If anything, "leftist" should be the confusing term. Teddy Roosevelt was a progressive, Woodrow Wilson was a progressive, FDR was a progressive, etc... I hope that answers the question.
I'm pretty sure those guys are all dead and belong to the past. The only contemporary use of "progressive" I'm aware of is by Glenn Beck who uses it as one of his smear euphemisms, but as far as I'm concerned it has no valid meaning on the political spectrum today.![]()

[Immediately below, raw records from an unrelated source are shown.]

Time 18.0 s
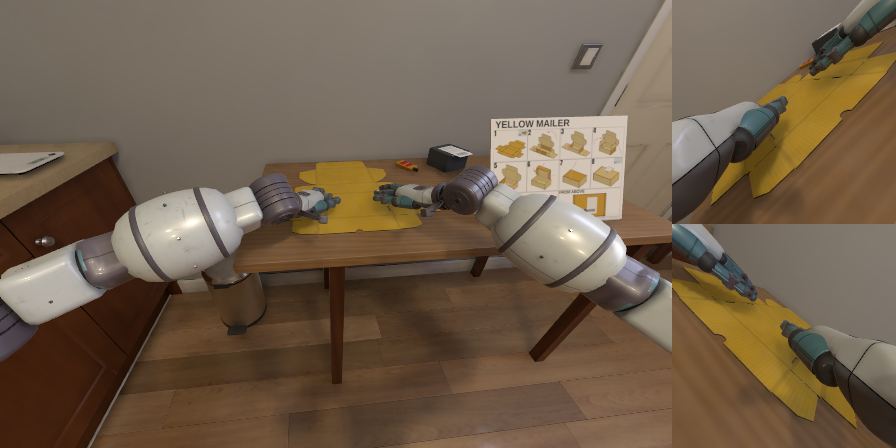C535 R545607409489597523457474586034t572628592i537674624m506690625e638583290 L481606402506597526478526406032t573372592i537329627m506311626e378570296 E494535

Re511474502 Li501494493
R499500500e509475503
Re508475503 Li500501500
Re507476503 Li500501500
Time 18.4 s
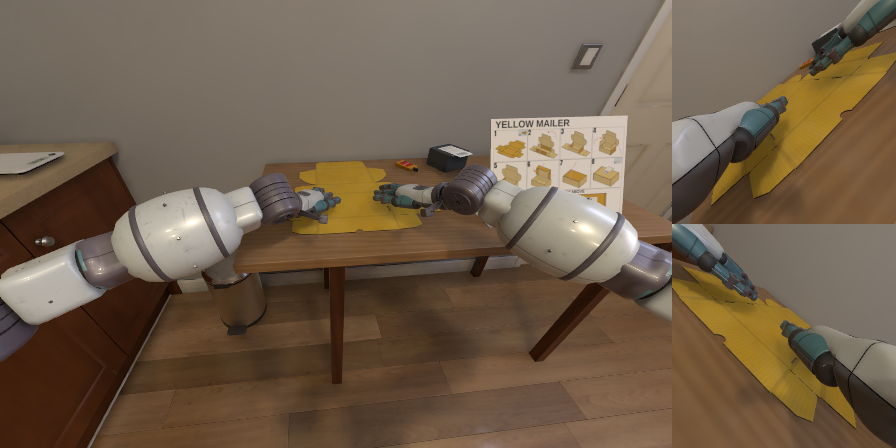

Well Glenn Beck is essentially a shock-jock as far as I can tell, and he can use the term progressive however he wants. Regardless, progressivism is a real and active political ideology today. Anybody who calls themselves a liberal today is probably actually a progressive, and many people openly identify as progressive. Yes, the examples I cited are dead, but their ideals are expressed by today's "liberals." Obama is a progressive, Pelosi is a progressive, and on and on.
There was split in the liberal Democratic Party near the turn of the century, where some began to follow William Jennings Bryan, and became progressives, and those who still believed in the liberal ideals and stayed supporters of Grover Cleveland and the Bourbon Democrats. The progressives won the day, of course, and many of the old liberals faded into obscurity or tried their hand in the Republican Party, which didn't really work out that well for them, and faded into obscurity regardless.
If "progressivism" is a real and active ideology, it's strange that no one can describe it.
I'm not convinced it's any more than the demagoguery of, as you said, a shock jock. I don't hear anyone calling themselves "progressive"; I only hear it as a label pinned on by others, which makes it pretty much meaningless.
I'm not even sure why we're on this tangent; if no one can describe it, let's drop it as a nonentity.